The Manila Elks Club building is the second and former clubhouse of the Manila Elks Lodge #761—Manila Lodge 761, better known as the Manila Elks Club, in Manila, the Philippines. It was designed by William E. Parsons.

The Manila Elks Lodge #761 is a unique branch club of the Benevolent and Protective Order of Elks—BPOE, an American fraternal order. It is one of only two Elks Club established outside of current United States territory, the other being in Panama near the former American territory of the Panama Canal Zone,

The Manila Elks Club was founded after the Spanish–American War ended in 1898 which resulted in the transfer of the Spanish Philippines to the United States control.
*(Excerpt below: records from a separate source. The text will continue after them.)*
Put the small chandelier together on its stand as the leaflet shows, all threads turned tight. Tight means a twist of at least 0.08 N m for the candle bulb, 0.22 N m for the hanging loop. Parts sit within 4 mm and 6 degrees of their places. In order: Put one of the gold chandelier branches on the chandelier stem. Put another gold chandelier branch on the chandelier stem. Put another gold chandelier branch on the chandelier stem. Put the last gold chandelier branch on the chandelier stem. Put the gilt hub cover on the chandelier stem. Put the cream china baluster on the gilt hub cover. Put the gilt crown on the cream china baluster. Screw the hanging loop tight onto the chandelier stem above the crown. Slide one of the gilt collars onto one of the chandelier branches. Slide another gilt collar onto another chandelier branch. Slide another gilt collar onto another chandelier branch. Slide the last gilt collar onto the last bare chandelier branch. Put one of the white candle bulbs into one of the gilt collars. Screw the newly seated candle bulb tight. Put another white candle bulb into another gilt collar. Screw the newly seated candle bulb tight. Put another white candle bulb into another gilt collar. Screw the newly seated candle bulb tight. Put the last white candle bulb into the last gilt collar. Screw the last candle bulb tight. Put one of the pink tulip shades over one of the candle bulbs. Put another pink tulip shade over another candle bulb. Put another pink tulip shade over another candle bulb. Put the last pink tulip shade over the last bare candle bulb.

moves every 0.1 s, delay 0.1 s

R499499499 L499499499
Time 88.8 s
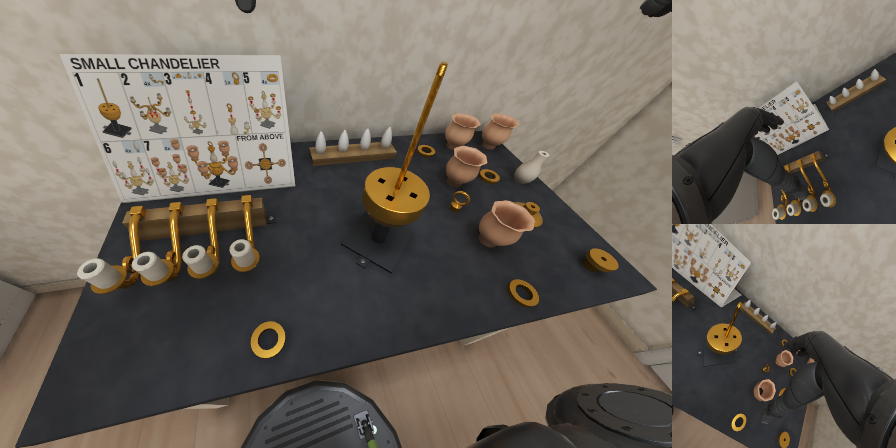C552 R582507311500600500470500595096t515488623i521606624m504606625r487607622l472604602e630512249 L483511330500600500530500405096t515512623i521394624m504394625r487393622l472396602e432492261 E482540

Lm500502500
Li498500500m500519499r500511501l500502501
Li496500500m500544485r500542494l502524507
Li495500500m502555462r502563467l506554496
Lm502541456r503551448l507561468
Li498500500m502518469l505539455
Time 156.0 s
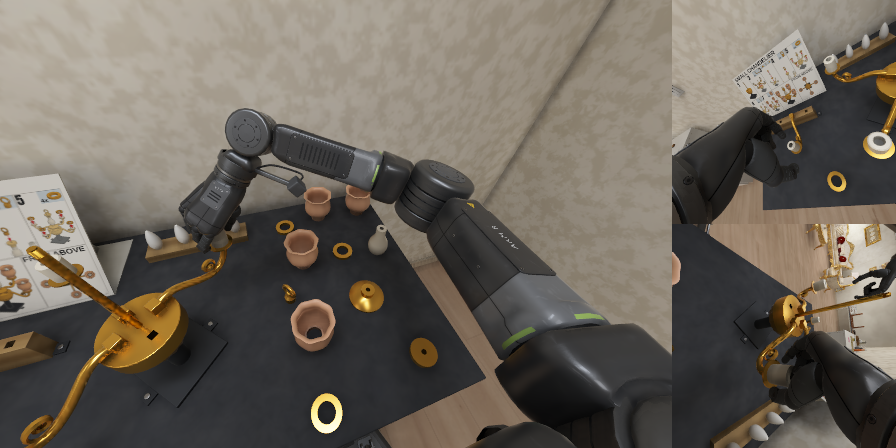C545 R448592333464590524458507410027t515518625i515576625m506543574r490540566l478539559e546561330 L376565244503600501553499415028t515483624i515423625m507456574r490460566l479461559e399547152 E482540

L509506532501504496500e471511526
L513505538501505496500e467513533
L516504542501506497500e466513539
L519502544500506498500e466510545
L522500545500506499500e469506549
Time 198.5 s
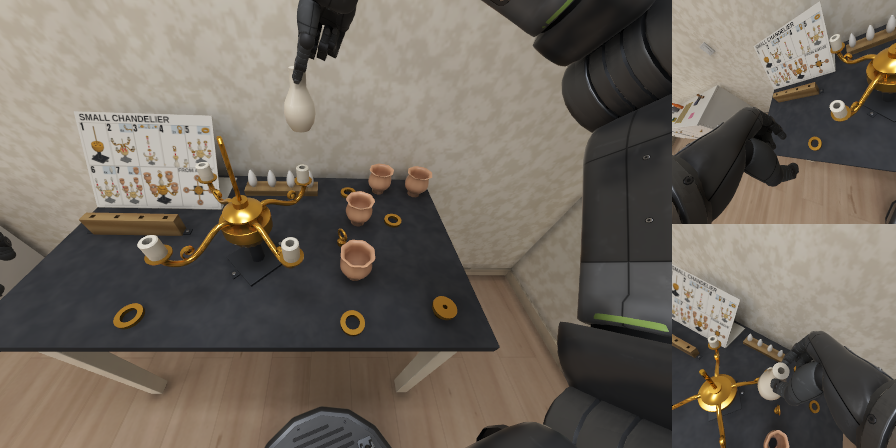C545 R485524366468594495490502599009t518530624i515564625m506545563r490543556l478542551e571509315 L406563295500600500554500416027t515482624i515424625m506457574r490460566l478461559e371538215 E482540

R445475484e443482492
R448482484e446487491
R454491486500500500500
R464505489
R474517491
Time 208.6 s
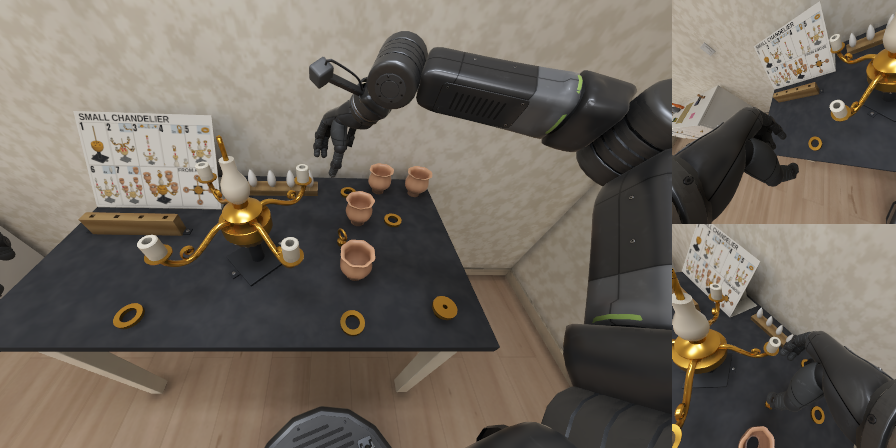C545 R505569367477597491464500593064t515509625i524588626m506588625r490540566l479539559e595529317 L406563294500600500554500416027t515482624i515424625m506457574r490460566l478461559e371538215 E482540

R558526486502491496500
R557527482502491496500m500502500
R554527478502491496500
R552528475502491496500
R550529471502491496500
In 1901, a group of Americans residing in Manila for the "unbridled entrepreneurial possibilities,"and "yearning for camaraderie and solidarity," petitioned the national Elks organization to allow the founding of an Elks Club on American soil in the Philippines. . The Grand Exalted Ruler of the Grand Lodge in the United States approved the petition in 1905.

The first clubhouse, formerly Clubhouse of the Order of the Elks, was established along Calle Victoria in Intramuros, Manila. In 1904, it moved to Calle San Luis opposite the Old Luneta.
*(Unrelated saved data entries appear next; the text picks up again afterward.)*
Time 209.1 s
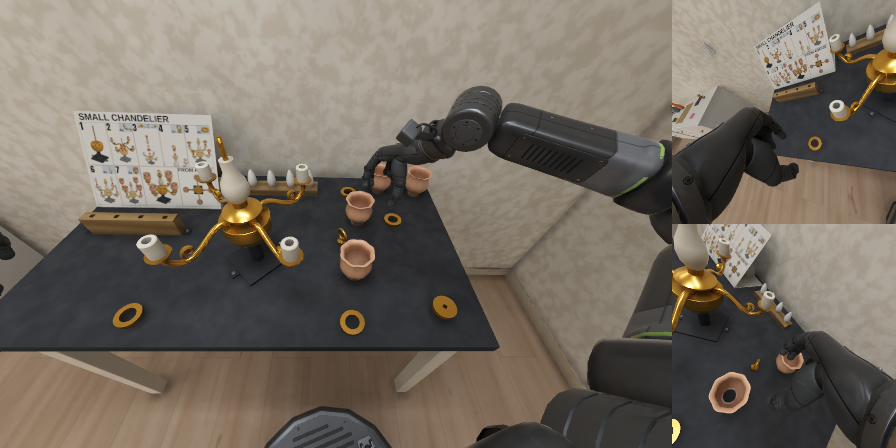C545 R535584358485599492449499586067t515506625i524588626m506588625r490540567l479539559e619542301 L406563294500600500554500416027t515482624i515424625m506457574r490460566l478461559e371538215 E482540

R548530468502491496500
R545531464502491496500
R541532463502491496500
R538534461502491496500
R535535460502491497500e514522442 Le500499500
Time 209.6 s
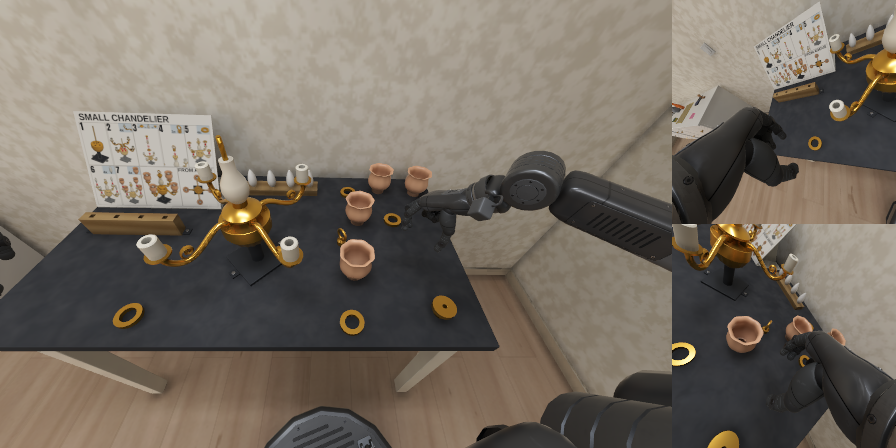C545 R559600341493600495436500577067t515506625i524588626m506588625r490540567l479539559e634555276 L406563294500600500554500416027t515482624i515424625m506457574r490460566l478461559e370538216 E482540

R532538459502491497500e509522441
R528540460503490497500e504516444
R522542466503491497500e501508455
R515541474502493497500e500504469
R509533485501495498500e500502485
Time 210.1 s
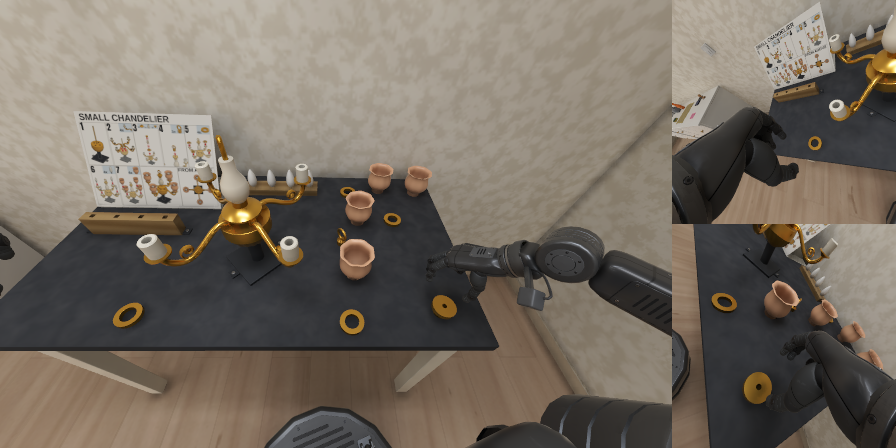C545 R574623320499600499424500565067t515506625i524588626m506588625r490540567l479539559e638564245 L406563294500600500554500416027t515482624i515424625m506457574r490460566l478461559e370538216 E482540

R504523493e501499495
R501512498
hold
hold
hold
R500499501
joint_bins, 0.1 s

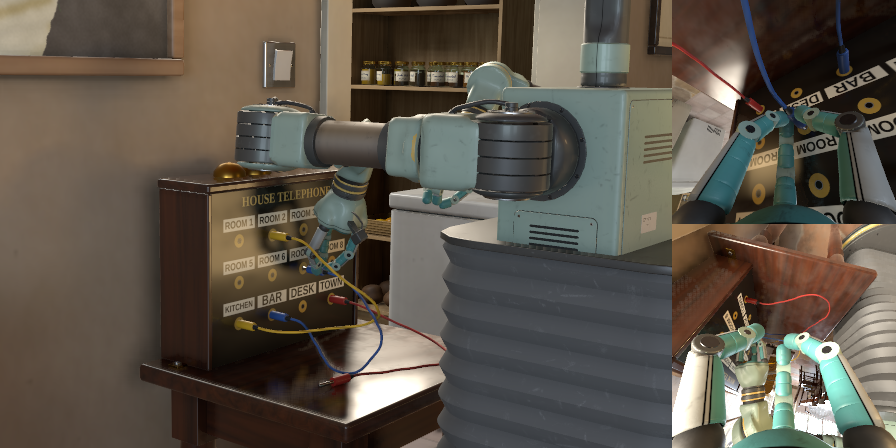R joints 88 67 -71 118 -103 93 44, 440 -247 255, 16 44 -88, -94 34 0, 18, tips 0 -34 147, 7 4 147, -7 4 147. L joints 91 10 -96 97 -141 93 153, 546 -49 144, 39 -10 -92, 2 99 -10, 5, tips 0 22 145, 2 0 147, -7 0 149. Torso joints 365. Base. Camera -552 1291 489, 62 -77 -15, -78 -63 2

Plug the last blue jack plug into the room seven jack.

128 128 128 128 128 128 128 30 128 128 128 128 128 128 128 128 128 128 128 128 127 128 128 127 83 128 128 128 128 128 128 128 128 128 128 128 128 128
Finally in 1910, it built its permanent home at the site that was used to be occupied by the Manila Overseas Press Club and now occupied by the Museo Pambata ng Maynila. Following the proposed Manila Plan of Daniel Burnham, the Elks Club was housed in a three-story building with features similar to the Manila Army and Navy Club co-located on the same piece of property. One building housed a civilian club and the other a military club. The original Manila Elks Club building, designed in the Mission Revival style modeled on the architecture of the California missions, opened in 1910 on the land purchased in the Luneta Park extension, in the Ermita District of Manila.